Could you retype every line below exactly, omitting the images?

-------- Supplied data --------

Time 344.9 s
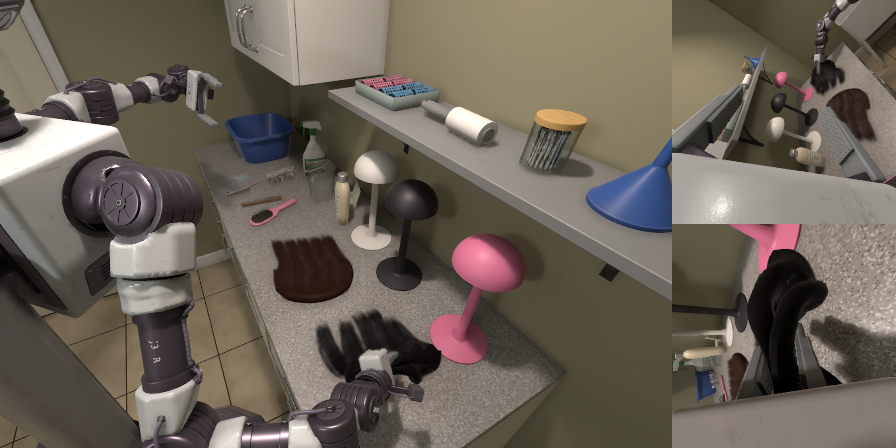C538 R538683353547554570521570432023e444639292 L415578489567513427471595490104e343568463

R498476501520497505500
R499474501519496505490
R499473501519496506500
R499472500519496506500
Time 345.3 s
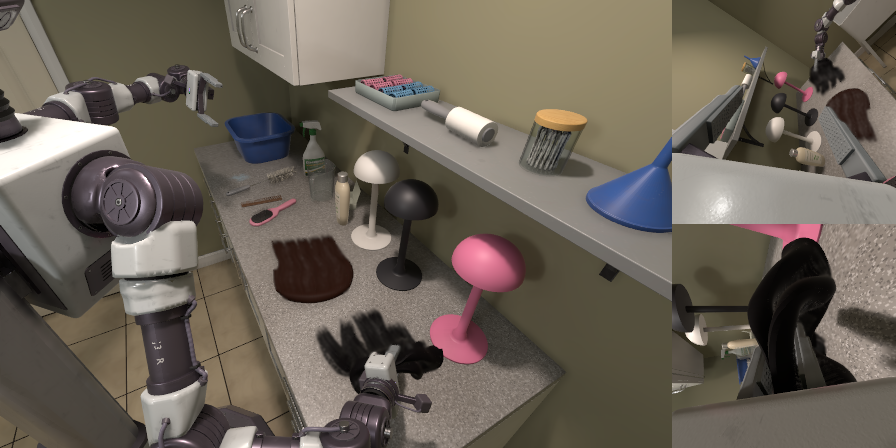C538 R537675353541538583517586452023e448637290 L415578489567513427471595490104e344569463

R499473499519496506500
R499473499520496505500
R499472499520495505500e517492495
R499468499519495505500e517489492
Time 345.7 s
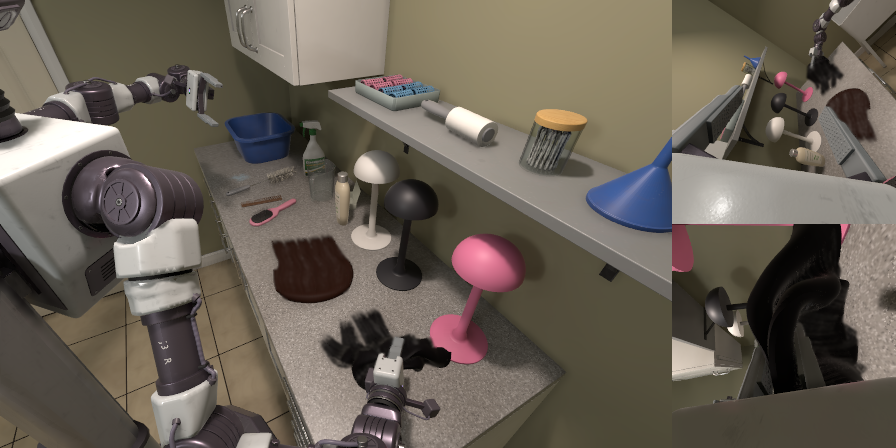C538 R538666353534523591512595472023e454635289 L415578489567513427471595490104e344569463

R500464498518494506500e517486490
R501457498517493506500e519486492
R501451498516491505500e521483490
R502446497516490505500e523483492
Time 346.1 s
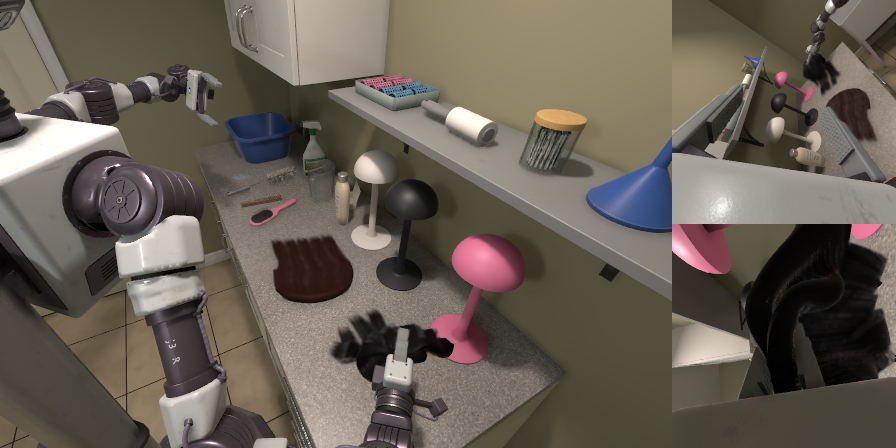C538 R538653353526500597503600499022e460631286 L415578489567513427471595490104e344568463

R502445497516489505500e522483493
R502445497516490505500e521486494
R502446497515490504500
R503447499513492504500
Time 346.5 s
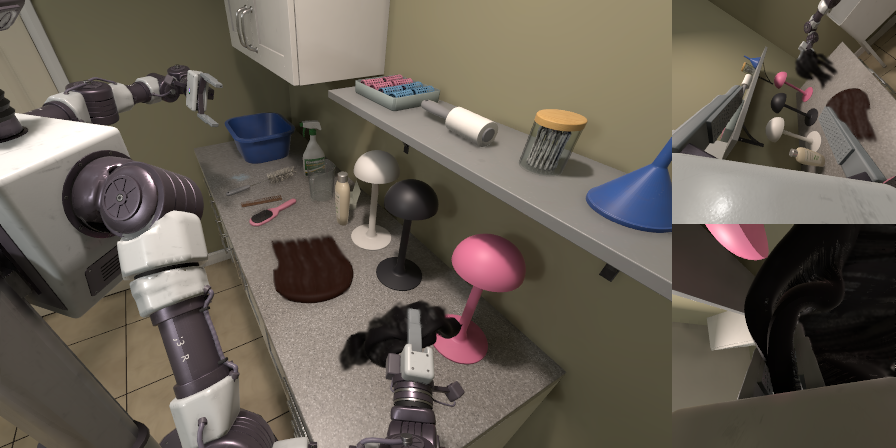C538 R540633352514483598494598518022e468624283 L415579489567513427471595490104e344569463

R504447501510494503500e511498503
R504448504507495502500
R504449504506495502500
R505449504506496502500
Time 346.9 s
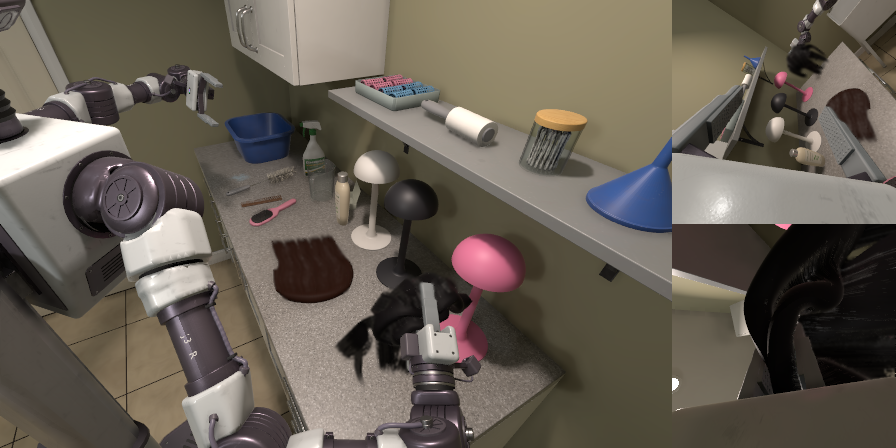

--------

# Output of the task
Time 344.9 s
C538 R538683353547554570521570432023e444639292 L415578489567513427471595490104e343568463

R498476501520497505500
R499474501519496505490
R499473501519496506500
R499472500519496506500
Time 345.3 s
C538 R537675353541538583517586452023e448637290 L415578489567513427471595490104e344569463

R499473499519496506500
R499473499520496505500
R499472499520495505500e517492495
R499468499519495505500e517489492
Time 345.7 s
C538 R538666353534523591512595472023e454635289 L415578489567513427471595490104e344569463

R500464498518494506500e517486490
R501457498517493506500e519486492
R501451498516491505500e521483490
R502446497516490505500e523483492
Time 346.1 s
C538 R538653353526500597503600499022e460631286 L415578489567513427471595490104e344568463

R502445497516489505500e522483493
R502445497516490505500e521486494
R502446497515490504500
R503447499513492504500
Time 346.5 s
C538 R540633352514483598494598518022e468624283 L415579489567513427471595490104e344569463

R504447501510494503500e511498503
R504448504507495502500
R504449504506495502500
R505449504506496502500
Time 346.9 s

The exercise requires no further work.